Вся прелесть и вся мука европейской истории вытекают, быть может, из доведенной до предела дизъюнкции, противоречия, к которому пришли оба термина. Культура, разум стали до такой степени «чистыми», что дошли до почти полного разрыва комму­никации со спонтанной жизнью, остававшейся, в свою очередь, свободной, отважной и как бы первобытной. Высочайшее напря­жение породило ни с чем не сравнимый динамизм, неисчислимые перипетии и постоянные колебания нашей континентальной исто­рии. История Азии кажется нам каким-то растительным процес­сом, инертным существованием, лишенным той пружины, которая требуется для борьбы с силами Судьбы. Эта мощная пружина аостоянно разжималась — благодаря разности уровней между двумя полюсами жизни — на протяжении эволюции Запада. По­этому наилучшее объяснение европейского исторического процес­са дает фиксация различных этапов соотношения культуры и спонтанности.

Нельзя забывать, что культура, разум не всегда существовали на Земле. Хронологически точно установлен момент, когда был открыт объективный полюс жизни — разум. Можно сказать, что в тот день и родилась Европа. До этого существование на на­шем континенте не отличалось от существования в Азии или Египте. Но однажды на афинской площади Сократ открыл разум...

Вряд ли стоит всерьез вести разговор об обязанностях совре­менного человека, не отдавая себе отчета в значимости совершен­ного Сократом открытия. Оно является тайным ключом к европей­ской истории, без которого наше прошлое и настоящее остаются непонятными иероглифами.

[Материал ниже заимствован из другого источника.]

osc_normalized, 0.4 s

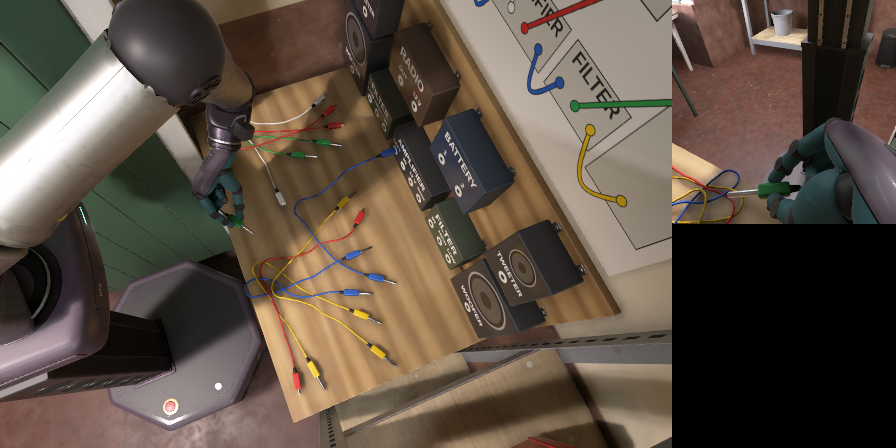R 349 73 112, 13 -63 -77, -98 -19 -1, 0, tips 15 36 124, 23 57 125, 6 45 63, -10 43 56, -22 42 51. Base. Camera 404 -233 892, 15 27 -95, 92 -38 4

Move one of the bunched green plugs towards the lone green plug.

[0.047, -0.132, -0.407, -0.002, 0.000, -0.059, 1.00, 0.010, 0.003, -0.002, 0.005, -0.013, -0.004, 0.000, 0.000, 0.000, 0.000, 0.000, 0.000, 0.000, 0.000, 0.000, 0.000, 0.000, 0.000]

Размышляли и до Сократа; собственно говоря, в размышлени­ях прошли два века мира эллинов. Для открытия чего бы то ни было требуется, чтобы оно уже существовало. Парменид и Герак­лит размышляли, сами того не ведая. Сократ первым дал себе; отчет в том, что разум — это новый универсум, более совершен­ный, превосходящий тот, который мы спонтанно обнаруживаем вокруг нас. Видимые и осязаемые вещи непрестанно изменяются*

26

появляются и чахнут, превращаются друг в друга: белое чернеет, вода испаряется, человек умирает; кажущееся большим по отно­шению к одной вещи оказывается малым в сравнении с другой. То же самое происходит и во внутреннем мире человека: желания и стремления меняются и вступают в противоречия; уменьшаясь, боль становится удовольствием, а удовольствие, повторяясь, дела­ется скукой или страданием. Ни наше окружение, ни наш внут­ренний мир не дают той надежной точки, которая могла бы стать опорой нашему уму. Напротив, чистые понятия, logoi, образуют класс неподвижных сущих, совершенных и точных. Идея белизны не содержит ничего, кроме белого; движение никогда не станет покоем; единица неизменно единица, а двоица всегда двоица. Эти понятия соотносятся без всякой смуты, без колебаний: великое неумолимо отвергает малое, справедливость же заключается в единстве. Действительно, справедливость всегда одна и та же.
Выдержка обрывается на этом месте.